She had always been an imaginative child.
Nobody would have suspected that the large cardboard box that sat snugly in the far corner of her bedroom, the one that the new refrigerator had come in last year, was in fact a time machine. Well, not exactly a time machine, yet. It was a work in progress. It was being built. When she had asked her parents if she could have the box in her room, they had been surprisingly tolerant about it. Carrying it up to her room had been a difficult thing and quite a drama. Her parents had found a fair measure of humour in the thing.
It had a small opening on the side, much like a dog-flap.
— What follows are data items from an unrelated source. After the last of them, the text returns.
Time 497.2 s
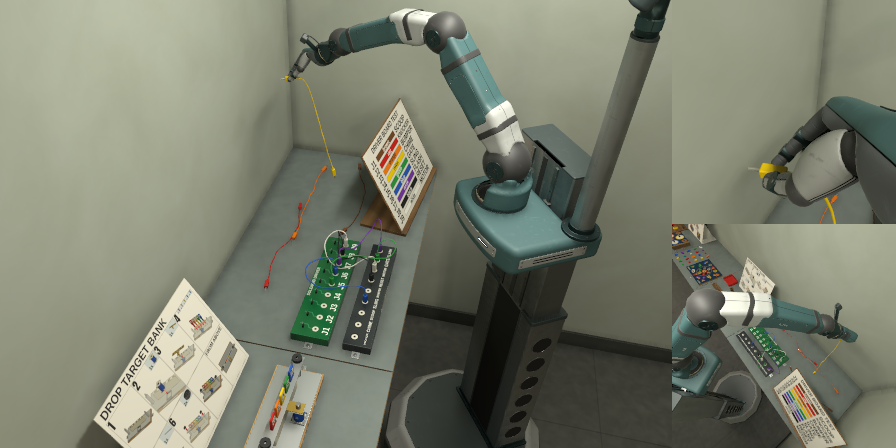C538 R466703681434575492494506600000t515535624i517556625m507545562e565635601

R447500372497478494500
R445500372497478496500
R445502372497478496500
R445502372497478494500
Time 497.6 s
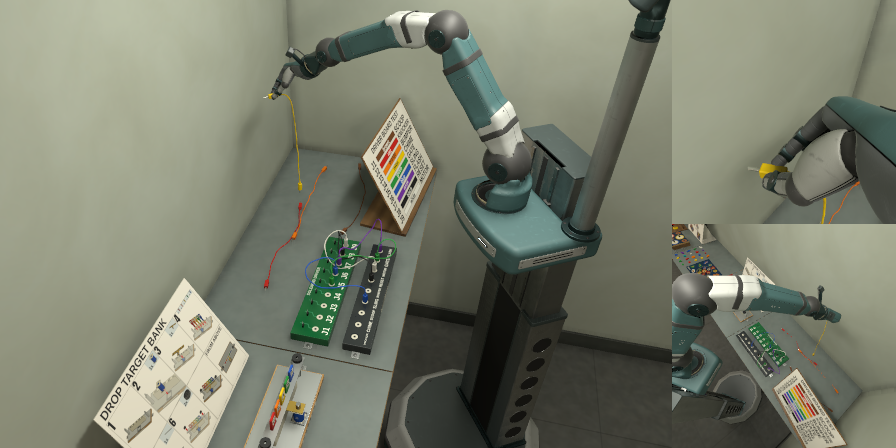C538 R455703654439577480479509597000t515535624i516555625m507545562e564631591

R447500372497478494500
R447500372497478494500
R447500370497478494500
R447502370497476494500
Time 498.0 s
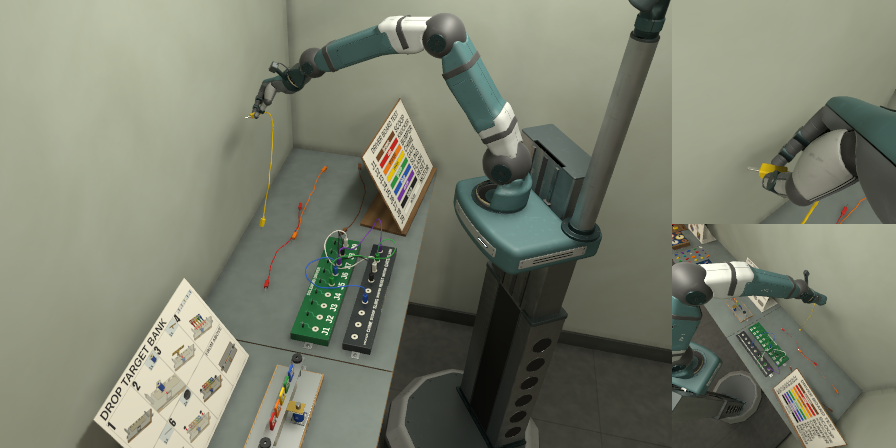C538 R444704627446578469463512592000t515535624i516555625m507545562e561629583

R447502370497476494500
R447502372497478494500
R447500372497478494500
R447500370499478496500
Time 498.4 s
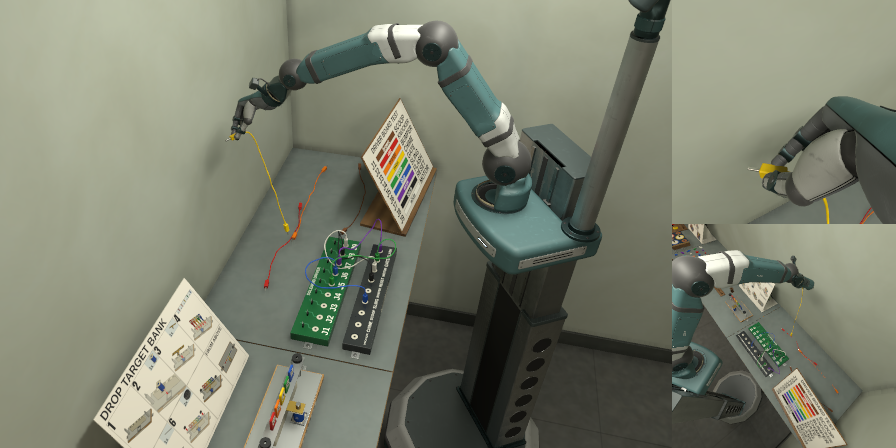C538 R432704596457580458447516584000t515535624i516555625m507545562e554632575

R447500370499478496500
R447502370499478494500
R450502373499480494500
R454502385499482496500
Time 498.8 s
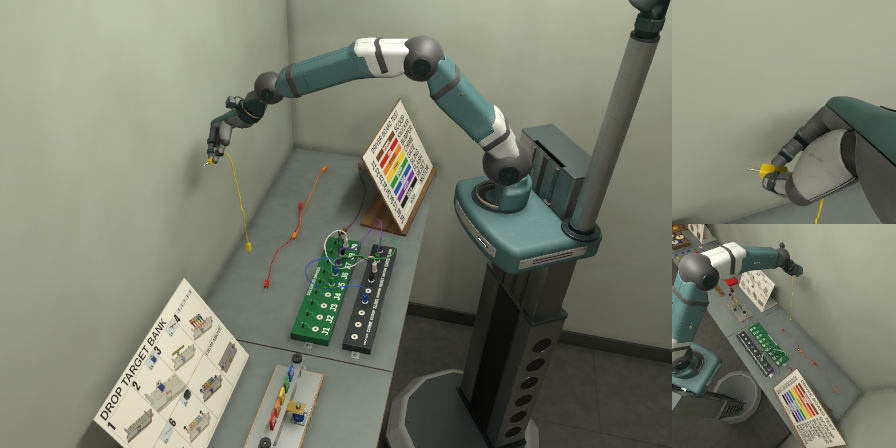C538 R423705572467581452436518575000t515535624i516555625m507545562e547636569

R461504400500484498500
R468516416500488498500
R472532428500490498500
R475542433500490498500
Inside, was a small podium, on top of which was mounted the main control unit. It had taken several months to accrue all the materials necessary. These had been mainly easy to acquire things, such as empty tissue boxes, kitchen foil, rubber bands, empty cans, sticky tape, contact adhesive, lengths of wire, in fact, a great deal of wire. When she first began building it she had hoped it would be like the Tardis, very much bigger on the inside than on the outside, but it wasn’t. However, it was truly remarkable that the whole thing ran on just two ‘triple a’ batteries.
As the time drew closer and closer to the evening when it was planned to activate it, she found it extremely hard suppressing her excitement. This, together with the idea of surprising and impressing her parents. She thought this outcome would be an added bonus. Unfortunately, she hadn’t fully thought the whole thing through properly.
On the morning she went missing, all the usual reports and enquiries started up.
It was several days before anybody noted the absence of the box.